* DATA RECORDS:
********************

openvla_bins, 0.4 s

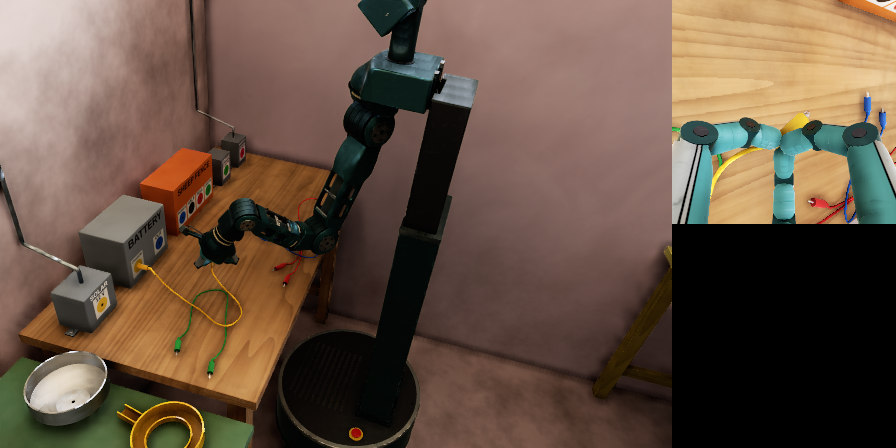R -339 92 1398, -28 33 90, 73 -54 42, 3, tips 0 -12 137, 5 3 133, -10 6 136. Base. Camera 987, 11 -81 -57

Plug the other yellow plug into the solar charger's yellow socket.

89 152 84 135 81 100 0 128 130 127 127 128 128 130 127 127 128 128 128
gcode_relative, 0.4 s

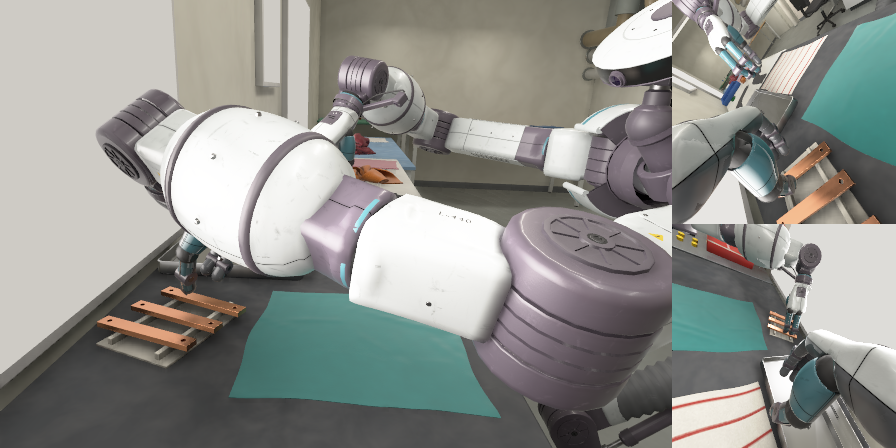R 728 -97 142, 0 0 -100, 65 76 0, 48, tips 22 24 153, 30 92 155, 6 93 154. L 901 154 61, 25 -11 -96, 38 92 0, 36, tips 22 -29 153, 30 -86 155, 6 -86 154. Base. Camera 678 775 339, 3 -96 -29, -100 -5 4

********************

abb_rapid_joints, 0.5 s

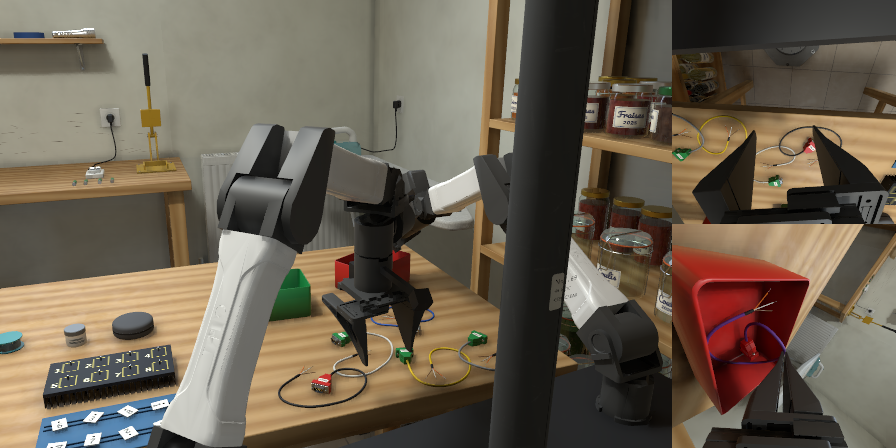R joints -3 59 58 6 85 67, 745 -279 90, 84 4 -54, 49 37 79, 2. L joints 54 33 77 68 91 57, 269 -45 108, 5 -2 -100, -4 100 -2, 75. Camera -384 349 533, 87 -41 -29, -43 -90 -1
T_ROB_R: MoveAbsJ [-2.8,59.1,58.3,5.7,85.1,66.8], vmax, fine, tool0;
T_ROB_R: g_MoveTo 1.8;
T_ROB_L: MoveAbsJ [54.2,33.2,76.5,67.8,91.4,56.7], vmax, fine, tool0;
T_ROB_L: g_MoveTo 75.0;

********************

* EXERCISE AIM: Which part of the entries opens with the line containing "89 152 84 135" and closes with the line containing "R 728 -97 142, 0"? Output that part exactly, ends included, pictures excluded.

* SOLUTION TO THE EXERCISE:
89 152 84 135 81 100 0 128 130 127 127 128 128 130 127 127 128 128 128
gcode_relative, 0.4 s

R 728 -97 142, 0 0 -100, 65 76 0, 48, tips 22 24 153, 30 92 155, 6 93 154. L 901 154 61, 25 -11 -96, 38 92 0, 36, tips 22 -29 153, 30 -86 155, 6 -86 154. Base. Camera 678 775 339, 3 -96 -29, -100 -5 4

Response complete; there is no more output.